Hi everybody,
I implemented a very simple eigensolver in CUDA C using the cusolver library and although it works like a charm it has an issue I have not been able to solve. After computing the eigenpairs via cusolverDnDsyevd with the option jobz = CUSOLVER_EIG_MODE_VECTOR, I copy the eigenvalue vector and eigenvector matrix from device to host by
cudaStat1 = cudaMemcpy(h_eigvals, d_eigvals, sizeof(double) * nRows, cudaMemcpyDeviceToHost);
cudaStat2 = cudaMemcpy(h_eigvecs, d_matrix, sizeof(double) * nRows * nCols, cudaMemcpyDeviceToHost);
cudaStat3 = cudaMemcpy(&info_gpu, devInfo, sizeof(int), cudaMemcpyDeviceToHost);
assert(cudaSuccess == cudaStat1);
assert(cudaSuccess == cudaStat2);
assert(cudaSuccess == cudaStat3);
where h_eigvals is the host eigenvalue vector, d_eigvals is the device eigenvalue vector, h_eigvecs is the host eigenvector matrix, and d_matrix is the device initial matrix, i.e., the matrix whose eigenpairs we are computing. As far as I know cusolverDnDsyevd rewrites the original matrix with the eigenvectors. The three assert confirm that the memory copy has been successfull. Nevertheless, when I compile and run the code I get a Segmentation fault (core dumped) error when trying to print the eigenvector matrix. I have not been able to debug this error.

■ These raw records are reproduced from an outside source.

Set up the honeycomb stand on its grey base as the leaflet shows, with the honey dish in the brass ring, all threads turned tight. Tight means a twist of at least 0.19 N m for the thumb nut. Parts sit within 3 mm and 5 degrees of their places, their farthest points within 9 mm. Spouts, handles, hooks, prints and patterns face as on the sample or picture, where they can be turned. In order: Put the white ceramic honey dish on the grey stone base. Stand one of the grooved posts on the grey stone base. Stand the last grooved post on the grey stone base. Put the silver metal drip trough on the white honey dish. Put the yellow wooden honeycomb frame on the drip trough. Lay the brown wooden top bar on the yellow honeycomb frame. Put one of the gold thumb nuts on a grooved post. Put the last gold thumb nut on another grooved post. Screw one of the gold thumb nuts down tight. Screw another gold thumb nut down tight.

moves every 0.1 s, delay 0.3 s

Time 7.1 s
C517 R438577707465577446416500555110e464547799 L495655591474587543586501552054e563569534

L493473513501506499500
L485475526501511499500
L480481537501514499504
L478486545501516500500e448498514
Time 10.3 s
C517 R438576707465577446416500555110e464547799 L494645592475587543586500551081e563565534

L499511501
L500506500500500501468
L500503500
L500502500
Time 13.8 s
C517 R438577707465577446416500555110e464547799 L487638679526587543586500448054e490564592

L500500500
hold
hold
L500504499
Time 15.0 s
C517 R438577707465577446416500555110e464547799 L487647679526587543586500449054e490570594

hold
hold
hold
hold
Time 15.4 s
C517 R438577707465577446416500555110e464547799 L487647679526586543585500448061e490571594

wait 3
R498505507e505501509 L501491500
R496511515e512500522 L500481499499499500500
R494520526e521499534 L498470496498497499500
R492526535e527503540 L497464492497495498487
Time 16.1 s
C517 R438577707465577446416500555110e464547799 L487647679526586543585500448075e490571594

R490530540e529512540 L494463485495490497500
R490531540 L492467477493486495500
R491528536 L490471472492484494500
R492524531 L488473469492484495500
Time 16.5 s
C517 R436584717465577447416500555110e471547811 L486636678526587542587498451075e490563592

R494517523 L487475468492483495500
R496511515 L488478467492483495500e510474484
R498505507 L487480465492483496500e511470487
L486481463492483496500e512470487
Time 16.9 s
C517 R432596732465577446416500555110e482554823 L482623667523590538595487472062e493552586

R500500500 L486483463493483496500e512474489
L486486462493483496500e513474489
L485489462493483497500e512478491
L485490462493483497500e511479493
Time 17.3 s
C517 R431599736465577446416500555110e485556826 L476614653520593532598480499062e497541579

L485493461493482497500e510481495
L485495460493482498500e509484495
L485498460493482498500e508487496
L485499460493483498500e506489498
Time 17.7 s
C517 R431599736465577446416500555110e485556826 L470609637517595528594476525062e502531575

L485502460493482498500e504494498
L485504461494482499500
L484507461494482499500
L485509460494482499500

The previously mentioned arrays are initialized by
double **h_matrix;
h_matrix = (double **)malloc(nRows * sizeof(double *));
for (int i = 0; i < nRows; i++) {
h_matrix[i] = (double *)malloc(nCols * sizeof(double));
}
initialData(h_matrix, nRows, nCols);
double *h_eigvals = (double *)malloc(nRows * sizeof(double));
for (int i = 0; i < nRows; i++) {
h_eigvals[i] = 0;
}
double **h_eigvecs;
h_eigvecs = (double **)malloc(nRows * sizeof(double *));
for (int i = 0; i < nRows; i++) {
h_eigvecs[i] = (double *)malloc(nCols * sizeof(double));
}
for (int i = 0; i < nRows; i++) {
for (int j = 0; j < nCols; j++) {
h_eigvecs[i][j] = 0;
}
}
Thank you very much in advance.